Helping you elbow the inspector HARD in the ribs and bring in the curator.
But I want you to know that I get it. I get how it feels.
And it’s okay if you need a day off, to just tell everyone to go to hell.
The truth is that I leave diet Coke bottles lying around the house. When I work and create I am a thousand percent focused to the exclusion of all else. And then when I want to run around and clean and polish because I REALLY like clean and pretty, someone needs something from me that I value more, OR, there is more work or I eventually need a break and I choose that, to see a person I care about, to get some sun, and here it is friends, sometimes I can’t get to back to the rest. The bottles just sit there. For whole days.

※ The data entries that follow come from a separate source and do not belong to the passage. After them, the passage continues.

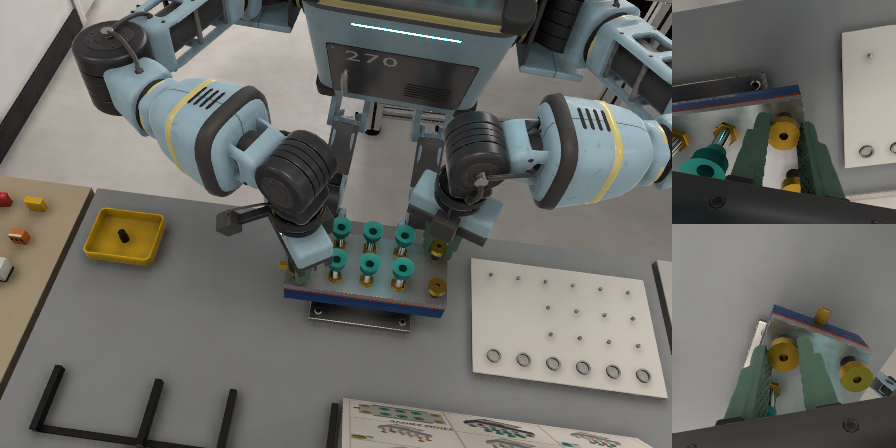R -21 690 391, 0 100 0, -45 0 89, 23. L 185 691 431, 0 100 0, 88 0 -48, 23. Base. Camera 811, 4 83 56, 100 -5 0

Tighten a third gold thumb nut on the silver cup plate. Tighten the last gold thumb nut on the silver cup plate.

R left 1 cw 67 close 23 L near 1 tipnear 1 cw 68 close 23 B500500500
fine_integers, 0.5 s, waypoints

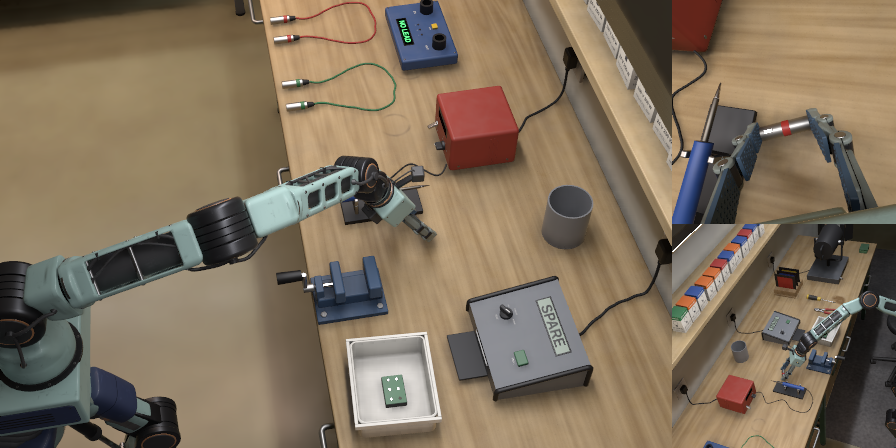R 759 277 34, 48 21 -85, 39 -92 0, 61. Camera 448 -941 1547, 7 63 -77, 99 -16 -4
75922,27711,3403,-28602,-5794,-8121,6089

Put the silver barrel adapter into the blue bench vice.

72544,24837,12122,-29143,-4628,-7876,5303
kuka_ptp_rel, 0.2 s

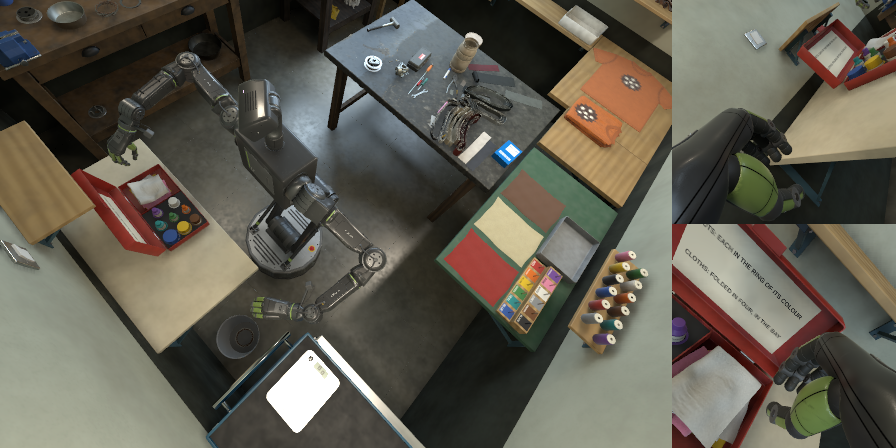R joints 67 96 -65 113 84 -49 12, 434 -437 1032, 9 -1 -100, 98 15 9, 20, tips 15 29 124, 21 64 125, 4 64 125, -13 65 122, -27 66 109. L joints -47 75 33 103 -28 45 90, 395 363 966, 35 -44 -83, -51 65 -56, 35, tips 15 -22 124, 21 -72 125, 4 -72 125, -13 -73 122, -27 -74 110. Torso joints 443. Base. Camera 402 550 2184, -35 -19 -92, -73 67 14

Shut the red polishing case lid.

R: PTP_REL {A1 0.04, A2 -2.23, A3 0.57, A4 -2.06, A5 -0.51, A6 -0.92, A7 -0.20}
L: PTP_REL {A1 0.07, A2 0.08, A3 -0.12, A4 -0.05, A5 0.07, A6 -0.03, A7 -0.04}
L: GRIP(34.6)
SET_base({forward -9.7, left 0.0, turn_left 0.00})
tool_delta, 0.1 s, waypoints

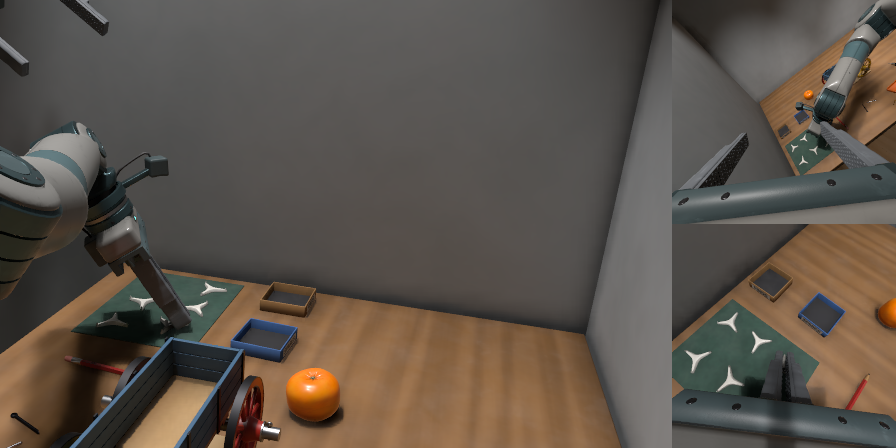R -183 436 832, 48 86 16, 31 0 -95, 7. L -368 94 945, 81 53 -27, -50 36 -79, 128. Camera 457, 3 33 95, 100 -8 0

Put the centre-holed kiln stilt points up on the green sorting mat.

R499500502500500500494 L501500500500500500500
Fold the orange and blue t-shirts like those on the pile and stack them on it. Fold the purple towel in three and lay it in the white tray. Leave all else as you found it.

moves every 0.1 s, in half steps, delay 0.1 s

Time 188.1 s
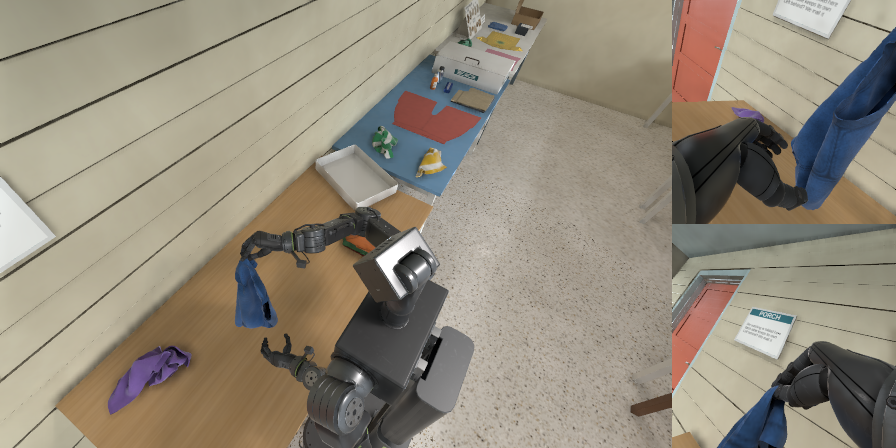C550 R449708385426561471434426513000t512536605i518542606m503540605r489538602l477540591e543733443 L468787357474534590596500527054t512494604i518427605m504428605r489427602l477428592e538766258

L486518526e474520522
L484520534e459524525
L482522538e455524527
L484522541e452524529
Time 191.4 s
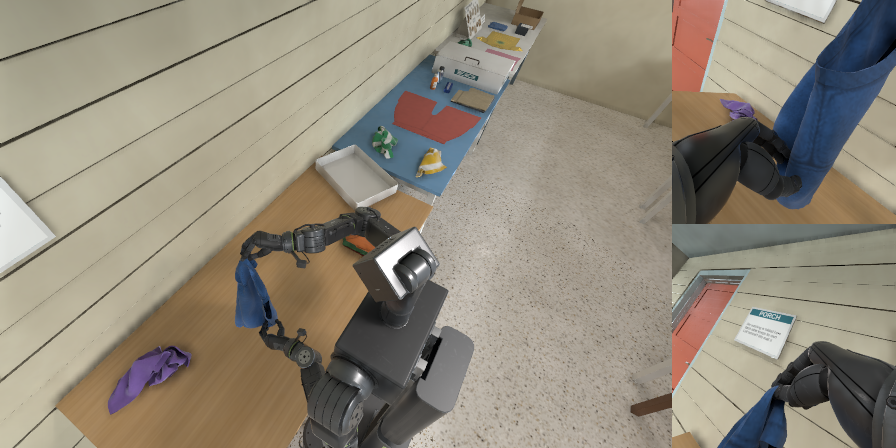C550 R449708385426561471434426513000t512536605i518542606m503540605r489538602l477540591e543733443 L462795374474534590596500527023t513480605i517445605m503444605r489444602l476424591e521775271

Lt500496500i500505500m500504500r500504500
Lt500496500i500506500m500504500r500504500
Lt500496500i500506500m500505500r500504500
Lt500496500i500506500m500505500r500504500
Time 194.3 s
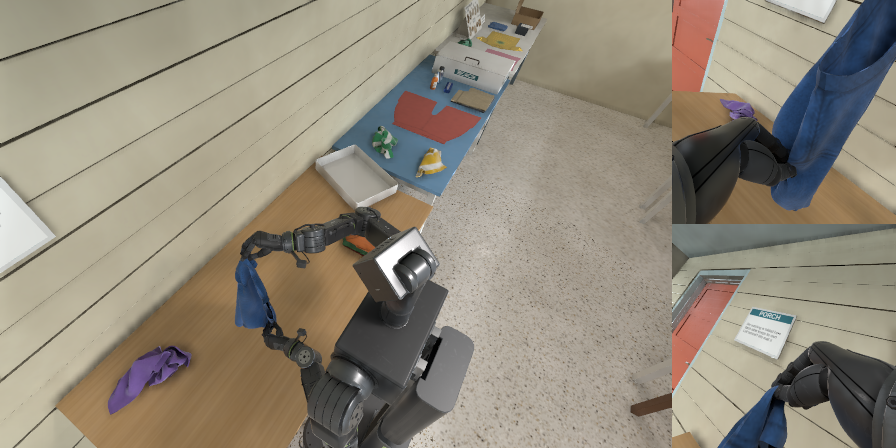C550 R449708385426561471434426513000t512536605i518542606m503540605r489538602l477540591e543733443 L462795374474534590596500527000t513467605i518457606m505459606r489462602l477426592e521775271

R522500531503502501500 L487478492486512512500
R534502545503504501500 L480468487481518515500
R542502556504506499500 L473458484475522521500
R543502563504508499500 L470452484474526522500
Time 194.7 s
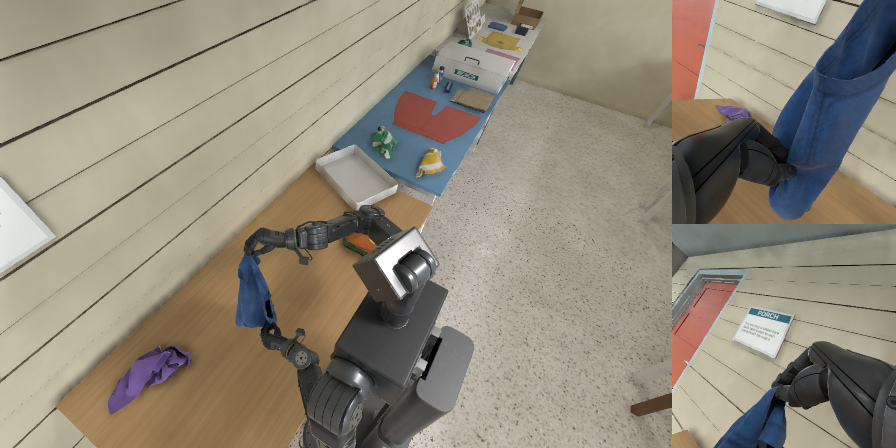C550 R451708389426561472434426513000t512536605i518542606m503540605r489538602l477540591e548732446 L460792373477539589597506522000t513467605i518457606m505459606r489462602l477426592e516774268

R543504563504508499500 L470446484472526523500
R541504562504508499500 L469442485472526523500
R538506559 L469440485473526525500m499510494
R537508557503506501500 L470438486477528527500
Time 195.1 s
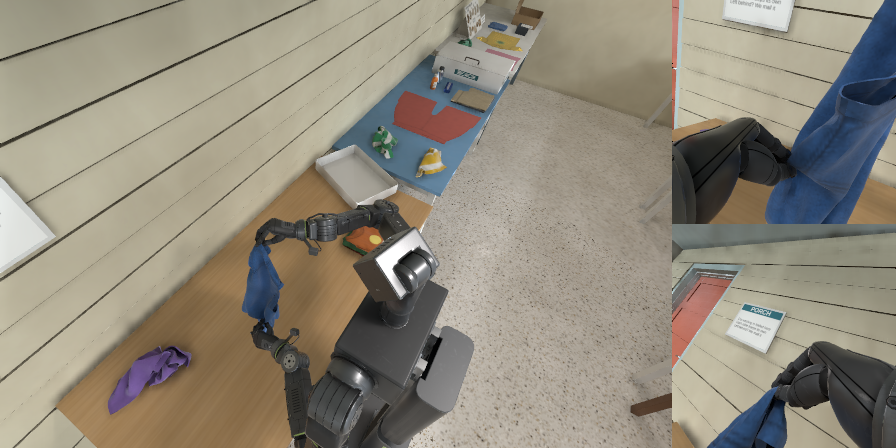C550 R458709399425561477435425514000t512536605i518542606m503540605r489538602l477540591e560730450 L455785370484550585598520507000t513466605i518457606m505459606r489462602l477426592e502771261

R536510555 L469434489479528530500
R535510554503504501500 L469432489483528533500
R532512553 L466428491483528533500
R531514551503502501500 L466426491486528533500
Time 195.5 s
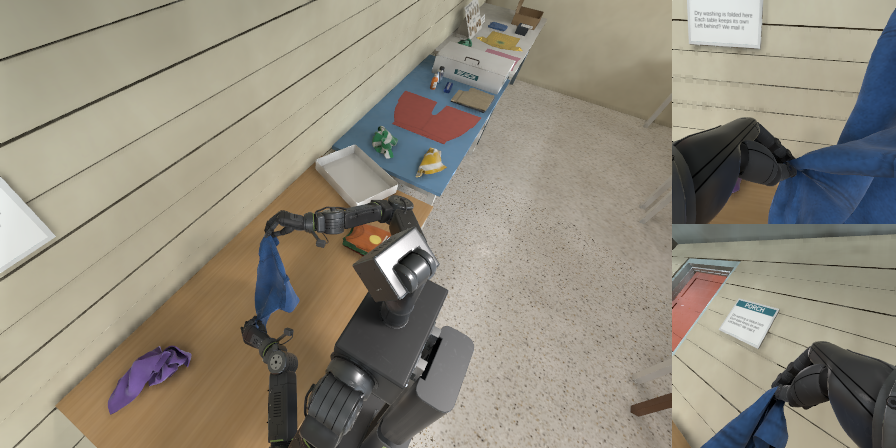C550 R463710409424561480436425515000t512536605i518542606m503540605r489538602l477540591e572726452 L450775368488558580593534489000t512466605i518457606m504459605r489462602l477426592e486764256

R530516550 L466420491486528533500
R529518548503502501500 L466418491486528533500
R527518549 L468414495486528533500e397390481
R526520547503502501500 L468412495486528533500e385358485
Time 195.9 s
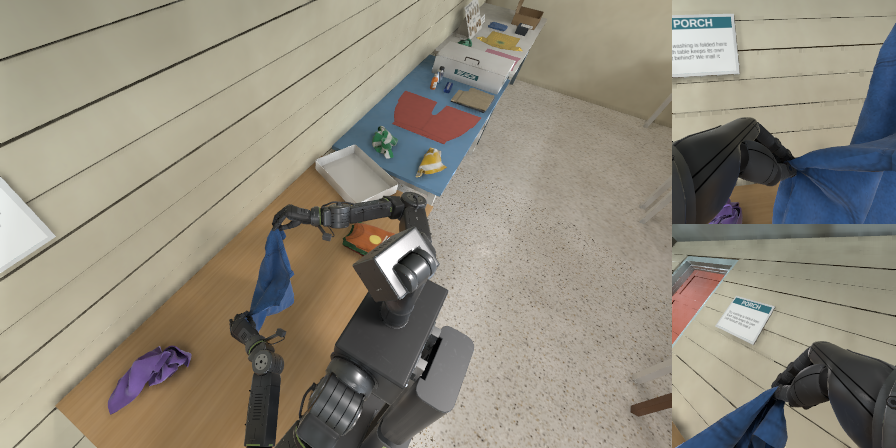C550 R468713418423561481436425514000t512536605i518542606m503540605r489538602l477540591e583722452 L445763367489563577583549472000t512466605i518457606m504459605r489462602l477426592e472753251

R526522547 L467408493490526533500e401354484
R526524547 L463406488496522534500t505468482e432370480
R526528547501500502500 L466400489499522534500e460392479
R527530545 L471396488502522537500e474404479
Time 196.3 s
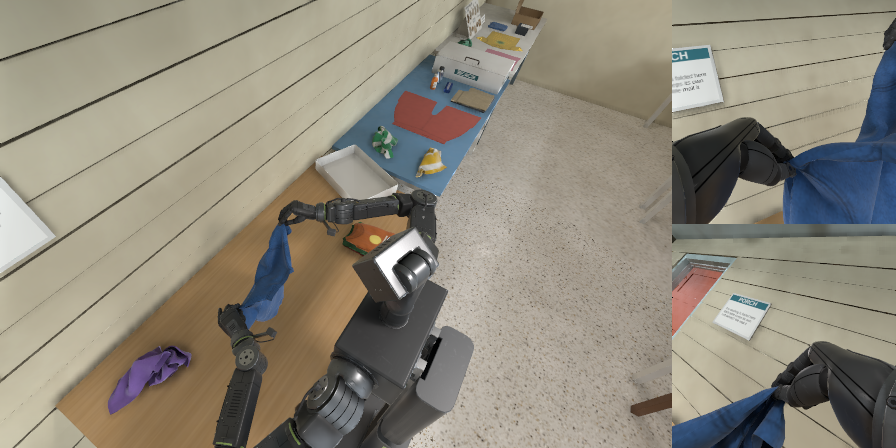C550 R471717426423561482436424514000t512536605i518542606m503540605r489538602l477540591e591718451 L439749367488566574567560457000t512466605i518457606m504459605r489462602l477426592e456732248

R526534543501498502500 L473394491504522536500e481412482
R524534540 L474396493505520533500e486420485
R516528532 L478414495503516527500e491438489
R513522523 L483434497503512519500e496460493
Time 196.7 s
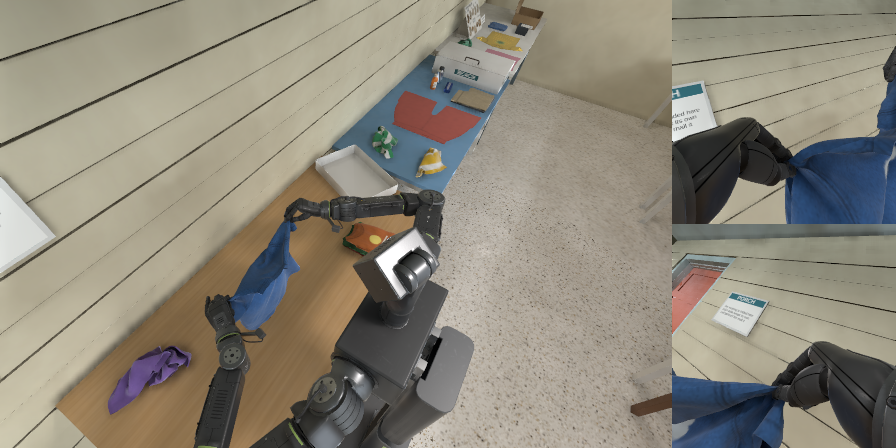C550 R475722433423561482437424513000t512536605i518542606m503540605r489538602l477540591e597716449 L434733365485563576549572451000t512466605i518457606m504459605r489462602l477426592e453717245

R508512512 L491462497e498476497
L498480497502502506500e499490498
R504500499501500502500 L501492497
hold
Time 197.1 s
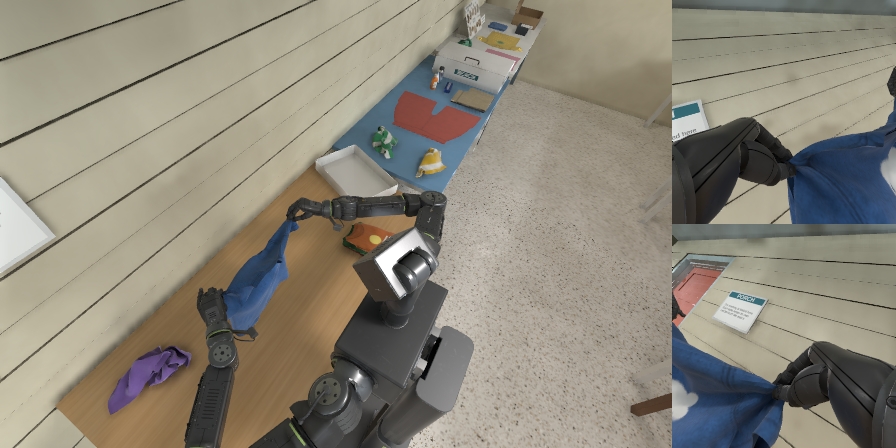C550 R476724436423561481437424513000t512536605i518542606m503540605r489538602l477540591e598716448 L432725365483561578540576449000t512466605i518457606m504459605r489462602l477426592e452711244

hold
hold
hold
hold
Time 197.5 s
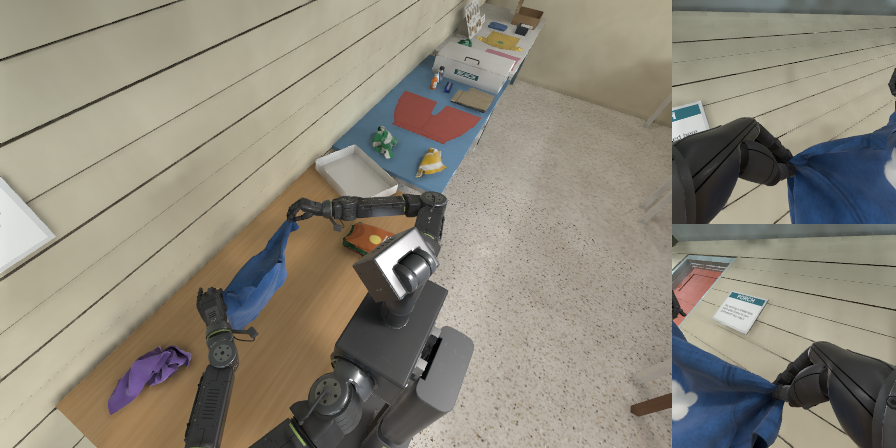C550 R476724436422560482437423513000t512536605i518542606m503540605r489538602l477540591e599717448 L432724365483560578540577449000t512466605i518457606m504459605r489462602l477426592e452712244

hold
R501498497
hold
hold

I file my taxes late and I am painfully necessarily optimistic about how much time things will take to a fault because I lovingly want to do ALL THE THINGS FOR YOU, and I want to squeeze every drop of joy out of life. And I don’t hire a housekeeper because I used to be one in University and I am really good at it so I feel I should be able to do it myself but also because I have people who need extra care and that care is just expensive. And I really want to delegate, but in the year 1342 I forgot to plan ahead and so the only one who really has the emotional bandwidth to be my support staff is Juno, and she is a 71 pound Border Collie Pyrenees who would be happy to clean out the summer crap from my van including her own hair, but she is short some opposable thumbs.
In the middle of all of this pandemic madness, I whipped up a class for some of my gals who were super isolated and needed to be grounded in something more than their daily challenges. It was a heart smart choice for me. Last week we did this “flower reading” exercise, and it was truly wildly magical. The gist is that we all blindly chose a flower and let it soak up our vibes and then we read each others’. We had an outside person run it so that no one knew whose flower they were reading. So here’s the funny part. All of the flowers were these gorgeous white Roses with billowing petals, fuschia Peonies in full bloom, sun drenched Daisies in bold yellow, very Pinterest worthy. Except mine. I don’t know why I chose the flower I did, but it was from my Mother’s Day bouquet, and it was a little Mum, a white one that was hidden behind the rest. It was quiet and soft and had wisps of petals that were a bit wilted. It sat on my bedside for two days, while I struggled to help my person out of crisis and dreamed of vacuuming the carpets that it’s no secret I wish to light on fire. And my reading, by someone who was very worried she would have no insight to share because she has a scientific mind, told me (again she didn’t know whose flower she was reading) that my Mum was pure and fragile, overlooked and intimidated by its environment, and that its vulnerabilities were truly its strengths. So I am just going to take a moment to say, Wow. If you don’t think you have an intuitive bone in your body think again. Because that message hit home.
On the other side of this bridge to our needful self it’s really all quite beautiful.
We can be fragile, delicate, soft, ethereal and somehow protected.
We can allow ourselves to make quietly heroic choices.
We can be seen.
The truth is that no one MADE me feel this way. It’s no one’s fault. I made choices and I would make them again. I would choose love over order and love over money and wish that it didn’t have to be a choice and work for a world in which it didn’t have to be a choice, but in the meantime, I would prioritize love, and blind faith and then get busy forgiving the fall out.
So when I get up out of the cold grass and find the courage to cross over that bridge, maybe around five pm today, or after a Forest Gump long kind of run, I will forgive all pain and the ideas that I am not enough, again.
Maybe have a picnic.
When you feel up to it, I would love you to join.
You bring the napkins, I’ll spill the wine.